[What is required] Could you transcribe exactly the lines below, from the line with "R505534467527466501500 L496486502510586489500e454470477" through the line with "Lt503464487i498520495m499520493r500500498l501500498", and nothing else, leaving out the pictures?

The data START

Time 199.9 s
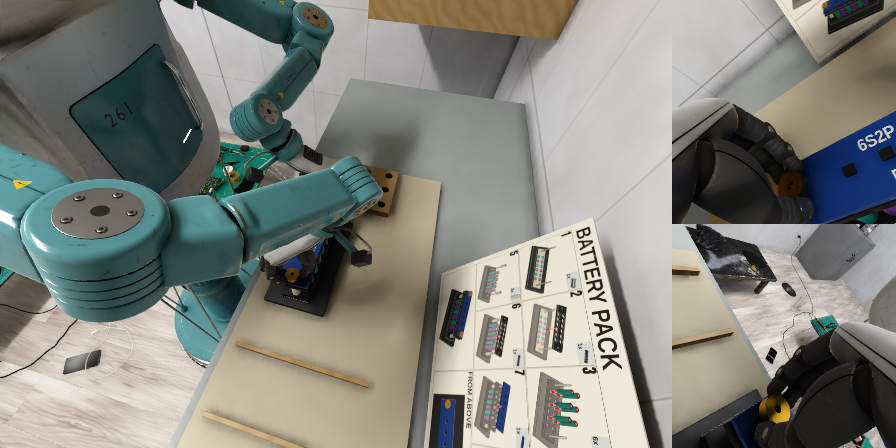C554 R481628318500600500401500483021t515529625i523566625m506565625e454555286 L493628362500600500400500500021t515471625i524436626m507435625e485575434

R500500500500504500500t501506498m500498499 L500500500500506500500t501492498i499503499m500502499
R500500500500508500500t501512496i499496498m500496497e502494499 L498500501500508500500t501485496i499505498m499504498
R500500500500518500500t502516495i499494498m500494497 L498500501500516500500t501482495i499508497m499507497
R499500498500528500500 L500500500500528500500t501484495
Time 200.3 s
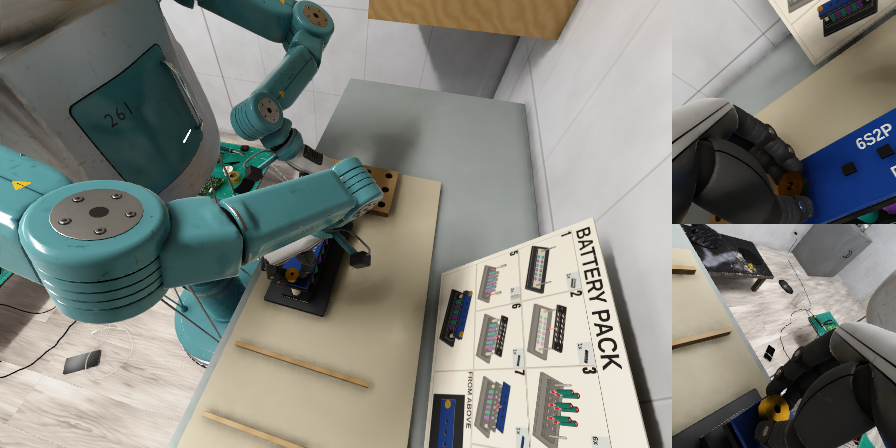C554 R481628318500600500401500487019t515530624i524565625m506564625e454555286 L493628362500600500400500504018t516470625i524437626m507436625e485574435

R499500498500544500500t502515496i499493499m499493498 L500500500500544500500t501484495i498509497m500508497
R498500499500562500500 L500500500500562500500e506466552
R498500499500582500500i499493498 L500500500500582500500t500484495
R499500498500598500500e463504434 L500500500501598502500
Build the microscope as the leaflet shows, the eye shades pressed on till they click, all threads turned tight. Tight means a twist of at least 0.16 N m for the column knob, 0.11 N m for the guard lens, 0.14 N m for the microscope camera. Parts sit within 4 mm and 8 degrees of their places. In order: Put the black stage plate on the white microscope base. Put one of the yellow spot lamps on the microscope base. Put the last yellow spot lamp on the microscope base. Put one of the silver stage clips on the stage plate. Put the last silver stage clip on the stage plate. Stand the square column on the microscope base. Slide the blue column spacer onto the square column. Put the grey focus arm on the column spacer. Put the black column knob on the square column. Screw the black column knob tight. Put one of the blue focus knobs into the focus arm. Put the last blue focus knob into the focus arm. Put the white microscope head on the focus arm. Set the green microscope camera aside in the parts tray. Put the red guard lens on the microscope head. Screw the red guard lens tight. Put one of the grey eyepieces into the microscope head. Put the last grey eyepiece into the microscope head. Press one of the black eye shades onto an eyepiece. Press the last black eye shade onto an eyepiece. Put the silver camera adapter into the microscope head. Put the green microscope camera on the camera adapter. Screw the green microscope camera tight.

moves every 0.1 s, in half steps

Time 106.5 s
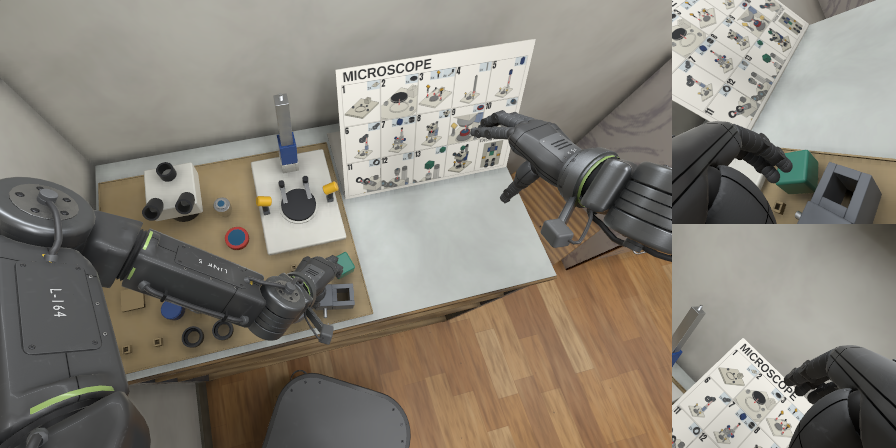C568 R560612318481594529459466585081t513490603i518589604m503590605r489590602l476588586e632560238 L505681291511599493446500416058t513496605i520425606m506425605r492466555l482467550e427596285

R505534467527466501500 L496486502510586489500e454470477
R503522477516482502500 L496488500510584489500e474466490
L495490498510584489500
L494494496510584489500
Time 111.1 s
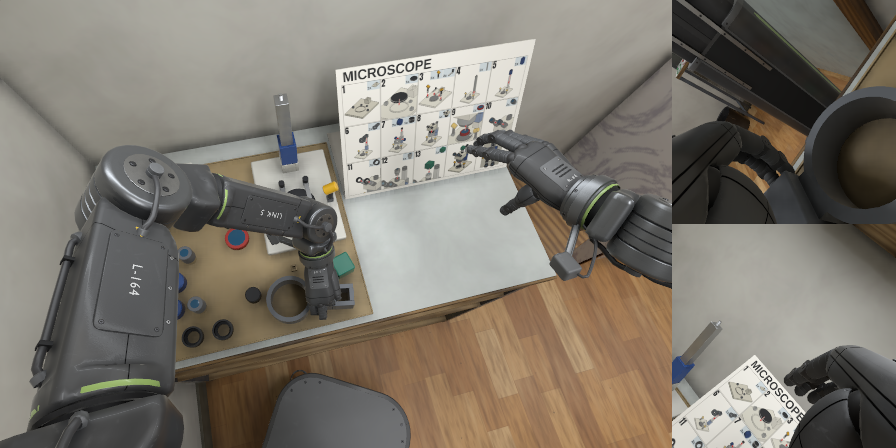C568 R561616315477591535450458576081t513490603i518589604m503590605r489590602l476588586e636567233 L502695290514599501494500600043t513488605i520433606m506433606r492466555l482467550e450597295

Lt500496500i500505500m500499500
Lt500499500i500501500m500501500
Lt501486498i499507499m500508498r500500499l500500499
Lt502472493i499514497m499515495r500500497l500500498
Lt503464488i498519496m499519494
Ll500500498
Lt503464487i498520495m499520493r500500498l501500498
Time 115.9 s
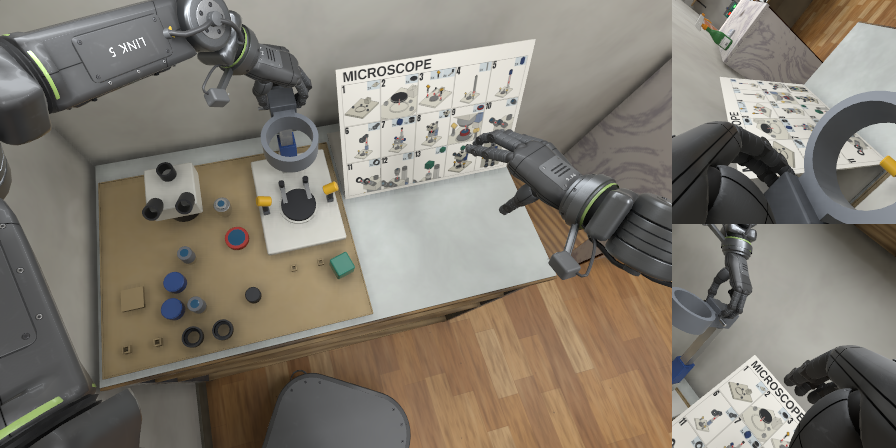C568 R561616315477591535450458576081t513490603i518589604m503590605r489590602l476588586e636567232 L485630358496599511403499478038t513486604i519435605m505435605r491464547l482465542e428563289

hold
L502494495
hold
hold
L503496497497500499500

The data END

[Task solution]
R505534467527466501500 L496486502510586489500e454470477
R503522477516482502500 L496488500510584489500e474466490
L495490498510584489500
L494494496510584489500
Time 111.1 s
C568 R561616315477591535450458576081t513490603i518589604m503590605r489590602l476588586e636567233 L502695290514599501494500600043t513488605i520433606m506433606r492466555l482467550e450597295

Lt500496500i500505500m500499500
Lt500499500i500501500m500501500
Lt501486498i499507499m500508498r500500499l500500499
Lt502472493i499514497m499515495r500500497l500500498
Lt503464488i498519496m499519494
Ll500500498
Lt503464487i498520495m499520493r500500498l501500498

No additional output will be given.